Ivan Vavpotič, Self-portrait, 1940, oil on canvas

Published: 28.09.2018

Ivan Vavpotič was born in Kamnik on February 21, 1877. From 1898 to 1905, he studied at the Prague Academy, one year at the Louvre School in Paris and a half-year in Vienna. Between 1906 and 1910, he teached in school in Idrija, during the First World War he painted the battlefields, and in 1927, he worked for a two-year time in Ljubljana as a scenographer. Since 1929 he has been in a liberal profession. He painted a series of representative portraits of important townspeople and artists and a bucket of sensuous landscapes. He illustrated the works by Slovene writers Josip Jurčič, Fran Detela, Fran Milčinski and the poetry collection by Igo Gruden. As an author of posters, advertisements, postcards, the first Yugoslavian stamps and stage scenes, he relaxed the realistic and secessionist tradition with the echoes of modern directions. He died on January 11, 1943 in Ljubljana.

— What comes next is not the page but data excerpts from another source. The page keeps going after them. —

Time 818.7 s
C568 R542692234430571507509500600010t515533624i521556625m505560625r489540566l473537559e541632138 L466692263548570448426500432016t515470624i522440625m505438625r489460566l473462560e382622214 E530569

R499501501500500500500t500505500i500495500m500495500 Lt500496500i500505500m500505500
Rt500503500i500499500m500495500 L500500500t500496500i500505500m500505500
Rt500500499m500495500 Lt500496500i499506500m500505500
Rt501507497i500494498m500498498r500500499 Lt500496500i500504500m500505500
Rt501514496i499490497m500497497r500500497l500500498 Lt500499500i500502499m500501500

Vavpotič often dealt with his image. Many self-portraits are preserved, but in the photograph, we see one of the last paintings painted by the artist in the later period. For Vavpotič a characteristic realistic portrait speaks of the artist’s external appearance, but at the same time, through his eyes, we also perceive a person, his inner feelings, which he shows as a somewhat concerned, perhaps even bitten, unfulfilled man. From his opus, it is clear that mostly in his works, especially in portraits, he adapted to the taste of subscribers and thus failed to develop his creativity to the extent that he himself desired. Known as an exceptional connoisseur of art and contemporary artistic trends, even those who often celebrated the young names of Slovenian art of their time in excellent executives through exhibitions, through their own creative work, show above all more artistic knowledge than the advanced artistic expression, that is, what we have more familiar from many of his writings and controversies that he published in the newspaper.